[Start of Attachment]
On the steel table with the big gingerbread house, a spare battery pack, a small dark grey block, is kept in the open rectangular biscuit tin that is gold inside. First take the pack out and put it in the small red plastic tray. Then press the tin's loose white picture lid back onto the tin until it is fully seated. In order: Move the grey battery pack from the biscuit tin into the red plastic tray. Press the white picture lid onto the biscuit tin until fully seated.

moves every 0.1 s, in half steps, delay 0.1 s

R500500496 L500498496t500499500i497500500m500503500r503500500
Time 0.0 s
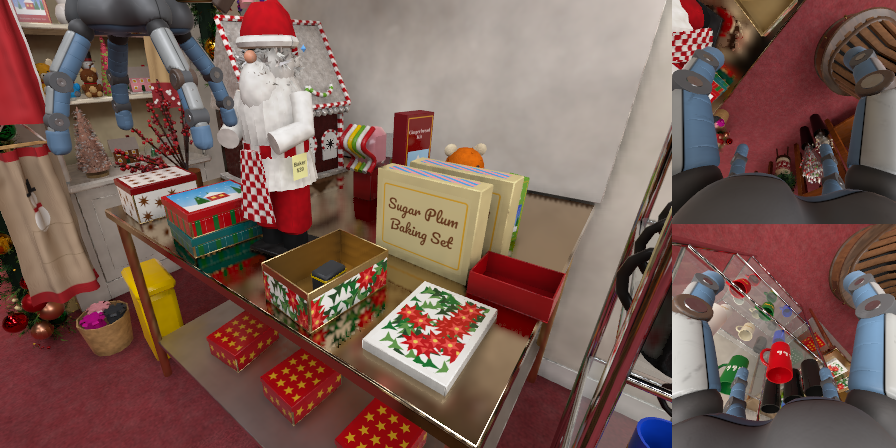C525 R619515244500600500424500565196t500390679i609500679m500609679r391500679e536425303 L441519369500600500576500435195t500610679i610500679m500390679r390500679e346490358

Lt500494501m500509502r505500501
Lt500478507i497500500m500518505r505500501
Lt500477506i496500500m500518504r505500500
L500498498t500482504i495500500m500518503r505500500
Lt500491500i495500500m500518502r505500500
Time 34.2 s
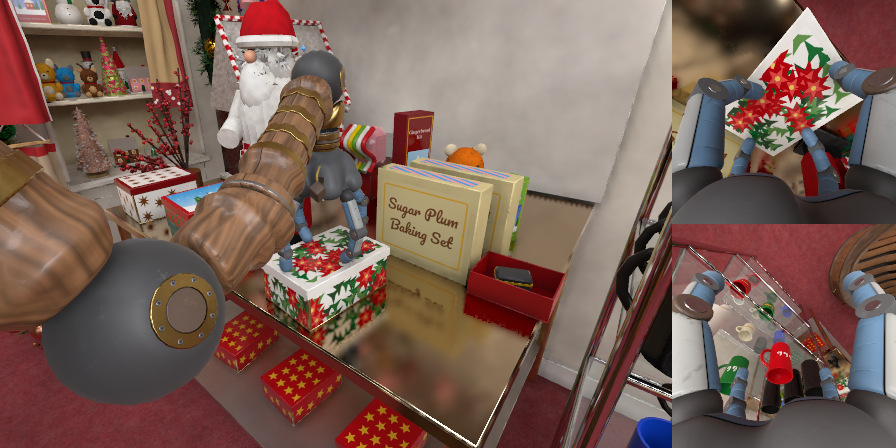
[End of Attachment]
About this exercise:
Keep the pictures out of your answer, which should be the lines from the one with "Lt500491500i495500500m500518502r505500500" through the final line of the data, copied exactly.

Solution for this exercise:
Lt500491500i495500500m500518502r505500500
Time 34.2 s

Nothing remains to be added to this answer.